Manufacturers unfazed over drop in index


Bede Hong

The Federation of Malaysian Manufacturers, which represents more than 3,000 firms, says the outlook remains stable for most producers despite fears of a global recession. – The Malaysian Insight pic by Afif Abd Halim, January 4, 2019.

THE Federation of Malaysian Manufacturers (FMM) is unperturbed over a plunge in the country’s manufacturing index, saying that economic indicators have so far been encouraging.

On Wednesday, reports said the Nikkei Malaysia manufacturing purchasing managers’ index, or PMI, plunged to 46.8 in December from 48.2 in November, recording the sharpest drop in the survey’s 6½-year history.

Readings above 50 indicate an expansion while those below 50 indicate a contraction.

The survey, compiled by IHS Markit, cited contributing factors, such as reductions in production and new orders and clearing of inventories.  

However, FMM president Soh Thian Lai said the drop could be attributed to the holiday season, adding that data from other indicators have given a more positive view of the state of the economy.

FMM, the country’s largest economic organisation, represents more than 3,000 manufacturing and industrial service companies.  

Malaysia’s Department of Statistics report for October 2018 showed that the industrial production index for manufacturing increased in both September and October at 4.8% and 5.4% respectively, Soh said.

Manufacturing sales value for September and October also grew by 8.2% and 10.2% respectively with strong improvements across all sectors.

“Very preliminary readings from the ongoing 2H2018 FMM-MIER Business Conditions Survey point towards generally stable business conditions,” Soh told The Malaysian Insight.

The federation valued “the heads-up by international indices”, such as the Nikkei Malaysia Manufacturing PMI, but said the results were no cause for concern.

The US-China trade war is causing ripples worldwide with many firms reporting lower revenues as US President Donald Trump digs in for the long haul. – EPA pic, January 4, 2019.

“FMM notes from past years that December has always been a soft month due to the holiday season and most orders, especially exports, would have been fulfilled earlier to be in time for Christmas sales.”
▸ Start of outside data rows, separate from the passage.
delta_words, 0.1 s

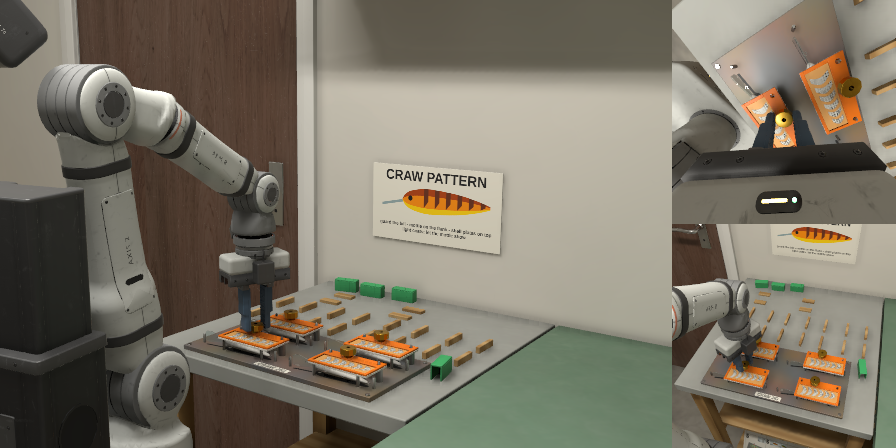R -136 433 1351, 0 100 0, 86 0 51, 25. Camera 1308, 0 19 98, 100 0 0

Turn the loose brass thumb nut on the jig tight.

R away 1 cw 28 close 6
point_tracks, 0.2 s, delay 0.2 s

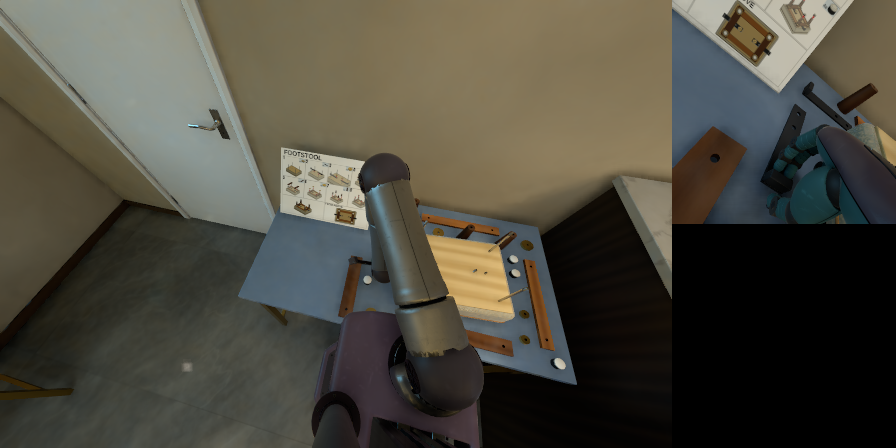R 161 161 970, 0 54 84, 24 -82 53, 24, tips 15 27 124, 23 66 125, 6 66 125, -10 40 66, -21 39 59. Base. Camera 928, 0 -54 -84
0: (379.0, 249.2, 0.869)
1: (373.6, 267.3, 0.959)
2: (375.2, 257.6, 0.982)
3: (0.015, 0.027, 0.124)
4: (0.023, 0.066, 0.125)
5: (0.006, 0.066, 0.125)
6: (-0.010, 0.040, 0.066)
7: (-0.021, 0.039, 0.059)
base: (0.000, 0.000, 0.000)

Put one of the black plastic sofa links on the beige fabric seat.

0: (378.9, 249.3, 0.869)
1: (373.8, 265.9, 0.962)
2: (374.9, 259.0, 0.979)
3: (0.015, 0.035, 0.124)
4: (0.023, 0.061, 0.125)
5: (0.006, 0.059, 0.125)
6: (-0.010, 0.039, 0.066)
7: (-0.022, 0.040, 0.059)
Still, he said, FMM members would continue to “increase vigilance in monitoring market developments and to further refine market strategies and efforts accordingly to minimise risks and seek out opportunities”.

The record-low PMI was released a day after Finance Minister Lim Guan Eng said Malaysia needs some three years before it can return to fiscal health, even as economic indicators, such as the resurgent growth in exports in October 2018, prove that the country is in good economic health.

While economic indicators on the ground are still strong, Soh concedes that there is a possibility that Malaysian production and business sentiments could be hit by the ongoing US-China trade war.

Almost 50% of Malaysian exports are incorporated into China’s final products exported to the US and 12% of total exports could be directly impacted by US tariffs on Chinese goods.

The bulk of affected products are mainly electrical and electronics products, petroleum, metal ores and mining goods, chemicals, plastics and rubber products, Soh said.

“According to the ministry’s analysis, Malaysia’s exports will likely decline by 0.08 and GDP by 0.02 percentage points over 2018 to 2020.

“If the US-China trade war escalates further, causing global output to decline 0.4 percentage points, Malaysia’s GDP could also decline up to 0.7 percentage points.” – January 4, 2019.